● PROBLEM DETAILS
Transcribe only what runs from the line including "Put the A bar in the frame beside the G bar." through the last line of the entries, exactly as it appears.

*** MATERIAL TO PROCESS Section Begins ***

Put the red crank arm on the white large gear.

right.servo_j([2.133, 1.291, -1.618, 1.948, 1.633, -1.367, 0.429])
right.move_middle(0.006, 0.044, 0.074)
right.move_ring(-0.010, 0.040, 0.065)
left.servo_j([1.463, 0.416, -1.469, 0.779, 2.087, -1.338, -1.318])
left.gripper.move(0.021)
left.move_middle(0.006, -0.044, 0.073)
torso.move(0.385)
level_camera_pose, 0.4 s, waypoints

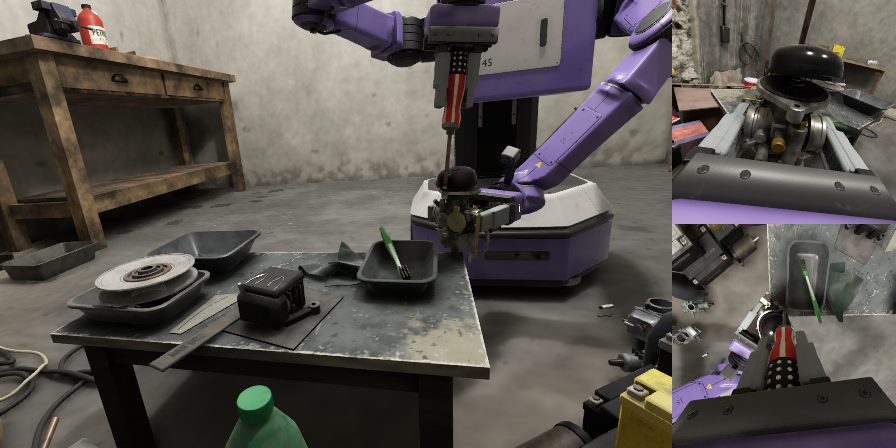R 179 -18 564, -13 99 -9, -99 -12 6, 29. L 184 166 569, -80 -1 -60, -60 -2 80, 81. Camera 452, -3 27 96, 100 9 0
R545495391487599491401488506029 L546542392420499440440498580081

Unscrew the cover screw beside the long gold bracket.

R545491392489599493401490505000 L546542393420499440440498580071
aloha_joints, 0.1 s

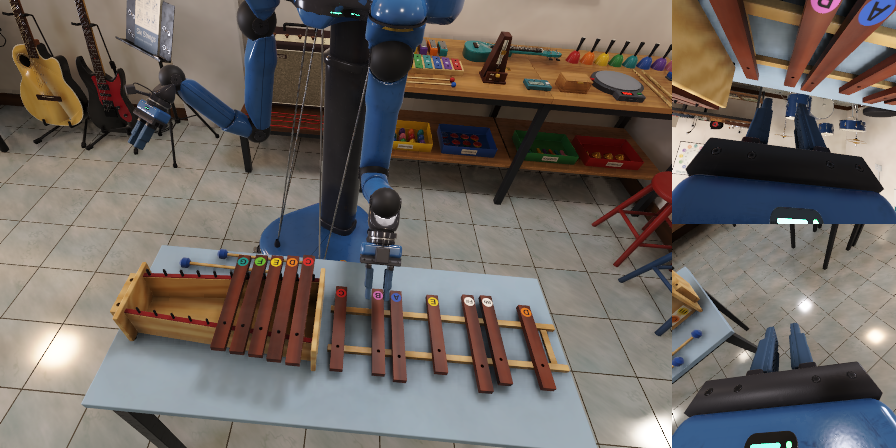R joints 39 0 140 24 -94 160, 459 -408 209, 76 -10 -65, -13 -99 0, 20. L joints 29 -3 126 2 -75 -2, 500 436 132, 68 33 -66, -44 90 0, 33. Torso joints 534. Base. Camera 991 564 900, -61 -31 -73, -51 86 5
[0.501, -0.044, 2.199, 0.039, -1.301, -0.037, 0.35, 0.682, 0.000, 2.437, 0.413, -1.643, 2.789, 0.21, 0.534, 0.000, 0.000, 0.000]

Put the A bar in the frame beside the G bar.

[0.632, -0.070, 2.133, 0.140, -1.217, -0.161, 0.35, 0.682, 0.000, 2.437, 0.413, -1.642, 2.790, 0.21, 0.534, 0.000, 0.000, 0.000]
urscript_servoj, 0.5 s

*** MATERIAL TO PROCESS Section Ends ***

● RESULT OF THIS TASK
Put the A bar in the frame beside the G bar.

[0.632, -0.070, 2.133, 0.140, -1.217, -0.161, 0.35, 0.682, 0.000, 2.437, 0.413, -1.642, 2.790, 0.21, 0.534, 0.000, 0.000, 0.000]
urscript_servoj, 0.5 s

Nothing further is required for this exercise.